Definition
Teacher certification (certifiedTeachersPercent) is the proportion of teaching staff who hold both a teaching licence (legitimation) and subject-specific certification (behörighet) for the subjects they teach.
- Teaching licence — issued by Skolverket after completing a teacher education programme. Required for permanent employment.
- Subject certification — subject-specific. A licensed Swedish teacher is not automatically certified to teach mathematics.
The metric is reported by Skolverket via the personnel register (PRIM) and refers to the autumn term of the academic year.
How to interpret
100 % certification ≠ good teaching. Certification measures formal qualifications — whether the teacher has the right degree and licence. It says nothing about pedagogical skill, engagement or classroom leadership.
Read alongside student outcomes. If a school has high certification but low results (e.g. low merit value or a negative SALSA score), other factors are at play.
Subject distribution varies. Nationally, the greatest shortages are in mathematics, science, mother tongue instruction and Swedish as a second language. A school may have 90 % overall certification but 0 % in mathematics — the aggregate figure hides subject-level gaps.
School type matters. Municipal schools generally have higher certification (~73 %) than independent schools (~65 %).

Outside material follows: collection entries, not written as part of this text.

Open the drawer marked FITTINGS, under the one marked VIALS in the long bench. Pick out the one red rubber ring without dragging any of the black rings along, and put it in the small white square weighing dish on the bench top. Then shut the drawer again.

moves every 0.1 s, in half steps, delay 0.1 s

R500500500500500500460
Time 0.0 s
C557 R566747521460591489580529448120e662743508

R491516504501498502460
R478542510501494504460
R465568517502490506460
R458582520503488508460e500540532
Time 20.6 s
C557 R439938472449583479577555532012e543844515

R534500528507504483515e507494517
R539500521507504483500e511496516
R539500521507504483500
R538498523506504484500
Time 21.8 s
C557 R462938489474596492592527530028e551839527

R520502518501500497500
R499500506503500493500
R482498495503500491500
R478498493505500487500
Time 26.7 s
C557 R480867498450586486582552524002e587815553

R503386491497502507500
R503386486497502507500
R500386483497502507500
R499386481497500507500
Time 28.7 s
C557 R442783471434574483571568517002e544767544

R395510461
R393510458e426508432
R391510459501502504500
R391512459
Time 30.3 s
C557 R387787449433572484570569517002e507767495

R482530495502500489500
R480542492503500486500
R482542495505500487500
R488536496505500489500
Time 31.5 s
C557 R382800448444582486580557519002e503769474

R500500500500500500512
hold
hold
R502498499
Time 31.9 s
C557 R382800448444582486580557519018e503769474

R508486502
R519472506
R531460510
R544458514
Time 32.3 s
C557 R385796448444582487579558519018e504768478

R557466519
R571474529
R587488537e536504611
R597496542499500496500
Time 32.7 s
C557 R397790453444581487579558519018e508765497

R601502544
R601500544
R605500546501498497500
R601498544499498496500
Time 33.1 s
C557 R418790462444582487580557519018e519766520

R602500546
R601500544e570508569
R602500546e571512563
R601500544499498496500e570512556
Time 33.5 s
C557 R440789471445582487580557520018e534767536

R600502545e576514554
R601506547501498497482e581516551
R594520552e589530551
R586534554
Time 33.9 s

Rural schools often have lower rates than urban schools due to recruitment difficulties.
Common mistakes
- Assuming certification = quality. Certification is a necessary but not sufficient condition. Uncertified teachers can be skilled, and certified teachers can be mediocre.
- Ignoring subject distribution. The aggregate figure can hide serious shortages in individual subjects — ask for subject-specific data if available.
- Comparing without regard to school type. Independent schools generally have lower certification, partly due to different employment conditions and recruitment strategies.
- Overlooking substitutes and temporary staff. The certification figure includes all teaching staff, including short-term substitutes who are often uncertified.